Utility giant NextEra Energy has announced its intention to acquire Dominion Energy in a significant deal valued at approximately $67 billion. This proposed merger, revealed on Monday, May 18, 2026, aims to create the largest electricity producer in the United States. The transaction is subject to approvals from both federal and state regulatory bodies, including those in Virginia, North Carolina, and South Carolina, where Dominion Energy currently operates.
The merger occurs at a critical juncture for the energy sector, marked by a surge in electricity demand and escalating prices. The burgeoning expansion of AI data centers is a primary driver of this increased demand, intensifying concerns over the affordability of electricity for consumers.
Darrell West, a senior fellow at the Brookings Institution's Center for Technology Innovation, expressed a common apprehension: "Anytime there's a merger there's a worry consumers might face raising rates." This sentiment highlights the potential impact on household and business utility bills.
Residential electricity rates have seen a notable increase, rising 7.4% in February compared to the previous year, according to the Energy Information Administration. In Virginia, the situation is more pronounced, with rates climbing 12.2%. These rising costs have captured the attention of policymakers, including Virginia Governor Abigail Spanberger, who has pledged to lower electricity expenses and recently signed legislation to hold data centers accountable for their electricity consumption.
NextEra Energy's leadership, however, projects a different outcome. John Ketchum, CEO of NextEra Energy, stated in a press release that the combined entity's larger scale and operational efficiencies are expected to result in "more affordable electricity for our customers in the long run." As part of its proposal, NextEra is offering Dominion Energy customers in Virginia, North Carolina, and South Carolina $2.25 billion in bill credits spread over two years.
Despite these assurances, critics remain skeptical. Shelby Green, a research and communications manager for the Energy and Policy Institute, voiced concerns that customers could ultimately face higher rates. Green pointed to a past merger involving NextEra Energy, suggesting a precedent for increased costs for consumers. "Families and small businesses can expect to pay more in their utility bill and that's a major concern if this acquisition goes through," Green stated.

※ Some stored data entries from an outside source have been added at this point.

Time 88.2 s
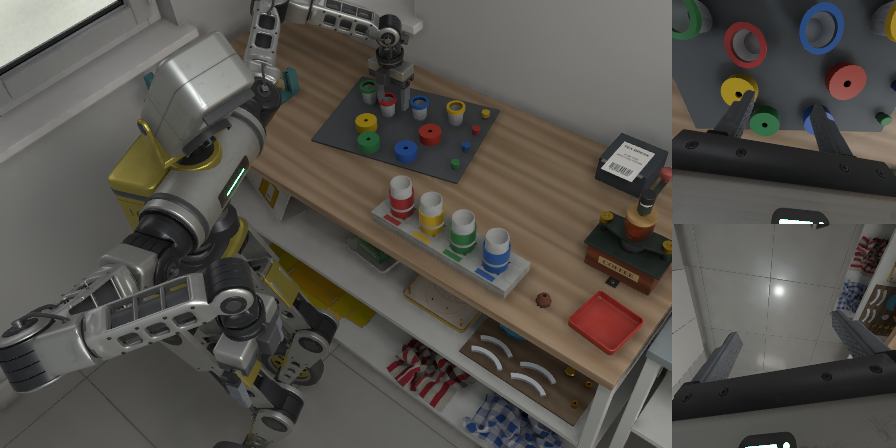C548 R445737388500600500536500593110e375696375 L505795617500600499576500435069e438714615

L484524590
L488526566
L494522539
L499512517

In response to these concerns, NextEra provided an email statement detailing its acquisition of Gulf Power in Northwest Florida in 2019. The company asserted that customers of Gulf Power are currently paying 19% less for electricity, after adjusting for inflation, compared to before the acquisition. NextEra also emphasized that both it and Dominion operate under distinct state-specific rates and regulations, which would continue to apply post-merger.
The complexity of electricity pricing is further compounded by factors beyond the size of utility companies. The increasing frequency of natural disasters damaging power grids and the rising cost of equipment for repairs contribute significantly to customer expenses. Climate change exacerbates this issue by increasing the likelihood of extreme weather events.
Projections regarding the future demand from AI data centers vary widely. One forecast suggests that data centers could account for 16% of all U.S. power consumption by 2030, while a more conservative estimate places this figure below 7%. This uncertainty poses a challenge for energy providers in planning necessary infrastructure.
NextEra anticipates that the merger process, including regulatory reviews, will take between 12 and 18 months to finalize. The outcome of this significant consolidation will be closely watched by consumers, policymakers, and industry observers alike, particularly concerning its impact on electricity affordability.